# Physical significance of positive group delay with negative phase delay

This question is an addendum to: Is group delay the same as the delay of a certain frequency?

Lately, I've been going back to basics to better understand the concepts of group and phase delay, so I did some simulations with the following simple LPF and HPF:

simulate this circuit – Schematic created using CircuitLab

For the LPF the transfer function is:

$$H(jw)=\frac{\tau}{j\omega + \tau}$$

and for the HPF:

$$H(jw)=\frac{j\omega}{j\omega+\tau}$$

where $\tau=\frac{1}{RC}$

In case of the LPF its group and phase delays are:

$$\tau_g(\omega)=-\frac{d\phi}{d\omega}=\frac{\tau}{\omega^2+\tau^2}$$

and

$$\tau_\phi=-\frac{\phi}{\omega}=\frac{\text{arctan}\left(\frac{\omega}{\tau}\right)}{\omega}$$

To get a better feel, I simulated in Multisim with the resistor and capacitor values of 1K and 1uF respectively, I exported the phase angle VS frequency values to an Excel spreadsheet to numerically check the results, I entered the formula for the phase delay and then I differentiated numerically to get the group delay, these are the graphs:

Both graphs seem consistent with the analytical formulas.

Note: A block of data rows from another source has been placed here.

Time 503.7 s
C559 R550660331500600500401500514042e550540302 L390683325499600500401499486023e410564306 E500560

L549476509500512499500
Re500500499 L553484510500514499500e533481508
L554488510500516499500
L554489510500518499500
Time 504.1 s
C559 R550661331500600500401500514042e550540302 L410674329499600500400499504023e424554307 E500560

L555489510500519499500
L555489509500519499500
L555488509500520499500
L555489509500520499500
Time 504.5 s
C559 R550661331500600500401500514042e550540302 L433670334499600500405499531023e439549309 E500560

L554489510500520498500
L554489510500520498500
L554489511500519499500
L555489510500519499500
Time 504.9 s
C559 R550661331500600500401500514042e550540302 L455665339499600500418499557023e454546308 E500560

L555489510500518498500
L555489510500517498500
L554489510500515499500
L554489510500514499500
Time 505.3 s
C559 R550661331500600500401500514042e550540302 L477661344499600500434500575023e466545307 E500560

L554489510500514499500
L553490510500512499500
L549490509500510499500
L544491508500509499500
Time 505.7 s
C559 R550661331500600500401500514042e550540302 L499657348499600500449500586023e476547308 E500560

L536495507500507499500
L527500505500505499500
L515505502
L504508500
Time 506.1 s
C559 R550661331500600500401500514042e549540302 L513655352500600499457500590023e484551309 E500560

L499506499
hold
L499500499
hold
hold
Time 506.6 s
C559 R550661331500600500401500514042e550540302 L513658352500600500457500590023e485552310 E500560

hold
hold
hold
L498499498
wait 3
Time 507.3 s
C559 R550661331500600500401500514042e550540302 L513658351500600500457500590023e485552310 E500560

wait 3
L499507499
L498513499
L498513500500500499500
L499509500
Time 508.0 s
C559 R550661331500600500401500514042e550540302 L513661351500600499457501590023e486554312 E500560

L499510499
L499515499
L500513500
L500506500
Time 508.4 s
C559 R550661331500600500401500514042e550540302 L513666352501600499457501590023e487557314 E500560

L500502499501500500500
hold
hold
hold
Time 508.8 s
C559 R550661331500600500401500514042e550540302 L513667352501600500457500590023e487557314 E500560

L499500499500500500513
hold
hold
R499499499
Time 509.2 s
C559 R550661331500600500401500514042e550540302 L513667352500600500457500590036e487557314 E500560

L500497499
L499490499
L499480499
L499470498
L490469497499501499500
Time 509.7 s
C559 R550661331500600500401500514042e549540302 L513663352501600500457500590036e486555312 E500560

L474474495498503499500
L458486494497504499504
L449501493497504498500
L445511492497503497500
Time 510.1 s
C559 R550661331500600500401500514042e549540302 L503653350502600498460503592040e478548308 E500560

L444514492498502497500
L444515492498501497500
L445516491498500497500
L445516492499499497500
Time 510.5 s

Now for the HPF the group and phase delay are:

$$\tau_g(\omega)=-\frac{d\phi}{d\omega}=\frac{\tau}{\omega^2+\tau^2}$$

and

$$\tau_\phi=-\frac{\phi}{\omega}=\frac{\text{arctan}\left(\frac{\omega}{\tau}\right)-\frac{\pi}{2}}{\omega}$$

As you can see, the group delay for the HPF is the same as the group delay of the LPF, however the phase delay is different. Here are the simulated graphs

So here is the question: What does it mean (in the time domain) to have an increasing negative phase delay while having a decreasing positive group delay?

The way I see it, is that the envelope of the output waveform is still lagging but the phase seems to be leading the input waveform?